Ciclo de concertos homenageia Francisco de Lacerda em Lisboa e nos Açores

A obra do compositor açoriano Francisco de Lacerda é a base de um ciclo de concertos, que passa por Lisboa e pelos Açores, e junta obras antigas e novas composições, incluindo estreias mundiais, uma delas de Vasco Mendonça.

Ciclo de concertos homenageia Francisco de Lacerda em Lisboa e nos Açores

Ciclo de concertos homenageia Francisco de Lacerda em Lisboa e nos Açores

A obra do compositor açoriano Francisco de Lacerda é a base de um ciclo de concertos, que passa por Lisboa e pelos Açores, e junta obras antigas e novas composições, incluindo estreias mundiais, uma delas de Vasco Mendonça.

“A Música e o Mundo — Encontros Sonoros Atlânticos” arranca a 21 de agosto, no Castelo de São Jorge, em Lisboa, com o Drumming – Grupo de Percussão e o contratenor Rodrigo Ferreira, que interpretam uma obra de Philip Glass, além de peças inéditas de Vasco Mendonça e Ângela Ponte, em estreia mundial.

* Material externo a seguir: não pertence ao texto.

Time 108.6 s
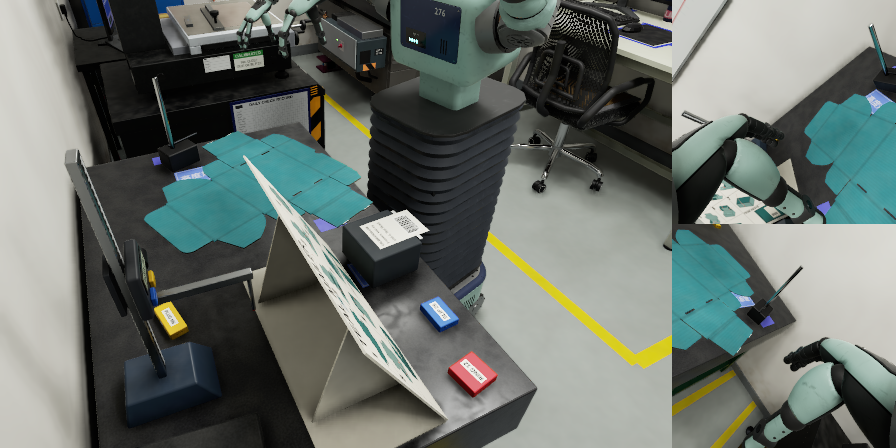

O compositor Vasco Mendonça respondeu ao repto de criar e programar em torno da obra do açoriano Francisco de Lacerda, “olhando para o futuro com um sentido de urgência; criando condições para que a sua música naturalmente importante por direito próprio servisse também como o catalisador de algo novo”, lê-se no texto de apresentação do ciclo.

Esta iniciativa chega aos Açores em setembro, no dia 07, começando por São Jorge, de onde Lacerda é natural, com um concerto do acordeonista João Barradas, na Fajã da Fragueira, em que interpretará “Canção Triste”, do homenageado, mas também a 3.ª “Suíte Inglesa”, em Sol menor, de Bach, “Otono Porteño” e “Inverno Porteño”, de Astor Piazzolla, “Hymn of Rememberance”, de Keith Jarrett.

Na ilha Terceira, a Ermida de Santo António da Grota, no Monte Brasil, recebe, a 10 de setembro, a pianista Joana Gama, que irá tocar “Das Buch der Klange” (“O Livro dos Sons”), do compositor alemão Hans Otte, um dos mais recentes projetos da pianista.

É em São Miguel que a viagem termina, com um primeiro concerto de Inês Simões e Daniel Godinho, que, no dia 15 de setembro, apresentam, no centro de artes Arquipélago, os “Wesendock Lieder”, de Richard Wagner, as “Trovas” de Lacerda, e fazem a estreia mundial de “Chants de Teika”, uma obra de António Chagas Rosa, inspirada pela lírica japonesa.

O programa encerra, no dia 18 de setembro, com um recital de Sandra Medeiros e Francisco Sassetti, na Igreja do Colégio dos Jesuítas, com temas de Francisco Lacerda, Freitas Branco e Vianna da Motta, bem como canções de teor mais popular.

Este ciclo de concertos é promovido pela Associação Cultural Francisco de Lacerda — A Música e o Mundo.

Francisco de Lacerda (1869-1934) foi um pianista, maestro e compositor português, natural da Ilha de S. Jorge, que se fixou em Paris, no final do século XIX, onde estudou com Charles Widor e Vincent d’Indy – a quem sucedeu na classe de Orquestra do Conservatório de Paris, por indicação do mestre -, entre outros protagonistas da modernidade da época.

Nome da chamada escola francesa, a par de Gabriel Fauré, Francis Poulenc, Paul Dukas ou Claude Debussy, com quem privou, Lacerda adquiriu notoriedade internacional sobretudo como maestro da Schola Cantorum, na viragem para o século XX, tendo trabalhado também com os regentes alemães Arthur Nikisch e Hans Richter.

Em vésperas da Grande Guerra de 1914-1918, regressou aos Açores, onde se dedicou à investigação da música tradicional, de que viria a resultar um primeiro “Cancioneiro Musical Português”, com melodias harmonizadas para canto e piano.

Foi um dos fundadores da associação Pró-Arte, e criou o projeto “Uma Hora de Arte”, em Lisboa, dedicado aos operários.

Na década de 1920, de novo em Paris, retomou a regência dos “Grands Concerts Classiques”. Em 1928, porém, a carreira internacional como maestro, cada vez mais reconhecida, cedeu à tuberculose.

De regresso a Portugal, retomou a investigação da música de origem popular, que manteve até à morte, em 1934.

Poemas sinfónicos, música para bailado, peças para órgão, piano, trios e quartetos de cordas, estão entre as suas principais obras, incluindo as miniaturas “Trente-six histoires pour amuser les enfants d’un artiste”.